Data-first architecture: LlamaIndex agents combine Brankas tool responses with indexed documents for comprehensive, grounded answers

02

Query pipeline framework lets you chain Brankas tool calls with transformations, filters, and re-rankers in a typed pipeline

03

Multi-source reasoning: agents can query Brankas, a vector store, and a SQL database in a single turn and synthesize results

04

Observability integrations show exactly what Brankas tools were called, what data was returned, and how it influenced the final answer

Brankas + LlamaIndex Use Cases

Practical scenarios where LlamaIndex combined with the Brankas MCP Server delivers measurable value.

01

Hybrid search: combine Brankas real-time data with embedded document indexes for answers that are both current and comprehensive

02

Data enrichment: query Brankas to augment indexed data with live information before generating user-facing responses

03

Knowledge base agents: build agents that maintain and update knowledge bases by periodically querying Brankas for fresh data

04

Analytical workflows: chain Brankas queries with LlamaIndex's data connectors to build multi-source analytical reports

Brankas MCP Tools for LlamaIndex (8)

These 8 tools become available when you connect Brankas to LlamaIndex via MCP:

01

create_checkout

Create a new Direct payment checkout session

02

get_balance

Retrieve linked bank account balances

03

get_identities

Retrieve linked identity data

04

get_statement

Retrieve linked bank statement data

05

get_transaction

Get status of a Direct payment transaction

06

get_transfer_status

Get status of a Disburse transfer

07

inter_bank_transfer

Initiate an inter-bank disbursement (payout)

08

intra_bank_transfer

Initiate an intra-bank disbursement (payout)

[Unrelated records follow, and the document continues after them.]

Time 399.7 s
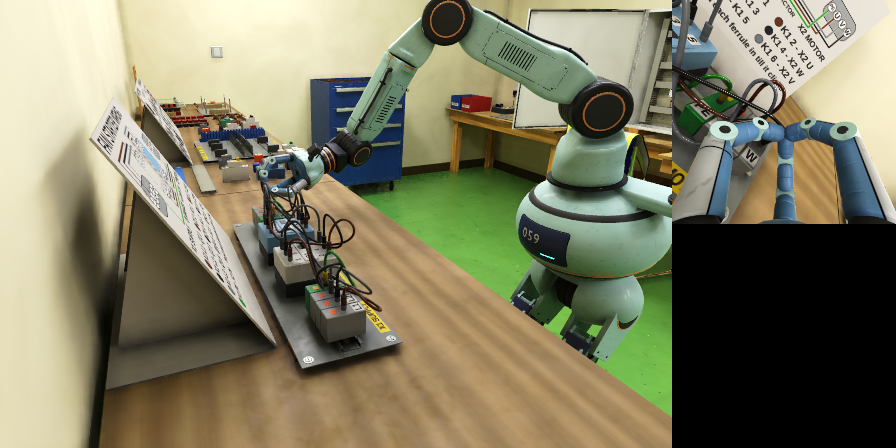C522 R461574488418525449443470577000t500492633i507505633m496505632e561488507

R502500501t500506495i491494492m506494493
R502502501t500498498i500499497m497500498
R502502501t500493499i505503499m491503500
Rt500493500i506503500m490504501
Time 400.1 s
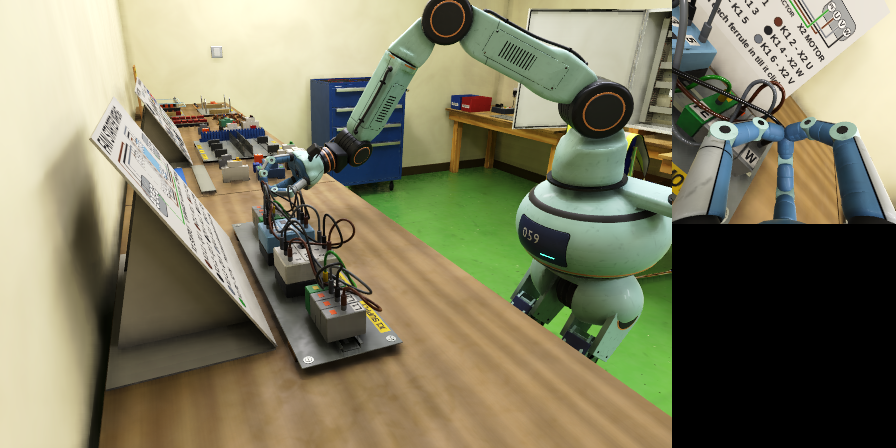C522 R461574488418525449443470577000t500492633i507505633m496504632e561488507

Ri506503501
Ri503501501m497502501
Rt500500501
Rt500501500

Example Prompts for Brankas in LlamaIndex

Ready-to-use prompts you can give your LlamaIndex agent to start working with Brankas immediately.

01

"Create a checkout session for 500 PHP."

02

"Check the status of transfer trf_99283."

03

"Retrieve the latest bank statement data."

Troubleshooting Brankas MCP Server with LlamaIndex

Common issues when connecting Brankas to LlamaIndex through the Vinkius, and how to resolve them.

01

BasicMCPClient not found

Install: pip install llama-index-tools-mcp

Brankas + LlamaIndex FAQ

Common questions about integrating Brankas MCP Server with LlamaIndex.

01

How does LlamaIndex connect to MCP servers?

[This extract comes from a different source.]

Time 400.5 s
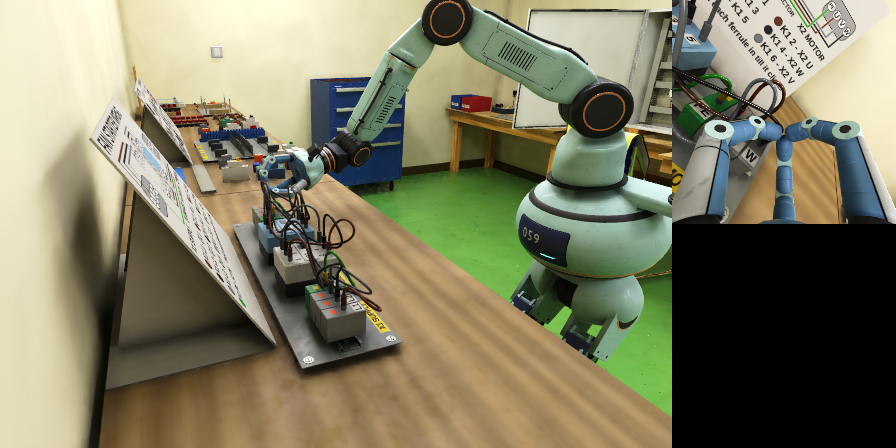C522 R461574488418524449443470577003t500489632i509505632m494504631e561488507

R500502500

Use the MCP client adapter to create a connection. LlamaIndex discovers all tools and wraps them as query engine tools compatible with any LlamaIndex agent.
02

Can I combine MCP tools with vector stores?

Yes. LlamaIndex agents can query Brankas tools and vector store indexes in the same turn, combining real-time and embedded data for grounded responses.
03

Does LlamaIndex support async MCP calls?

Yes. LlamaIndex's async agent framework supports concurrent MCP tool calls for high-throughput data processing pipelines.

Connect Brankas to LlamaIndex

Get your token, paste the configuration, and start using 8 tools in under 2 minutes. No API key management needed.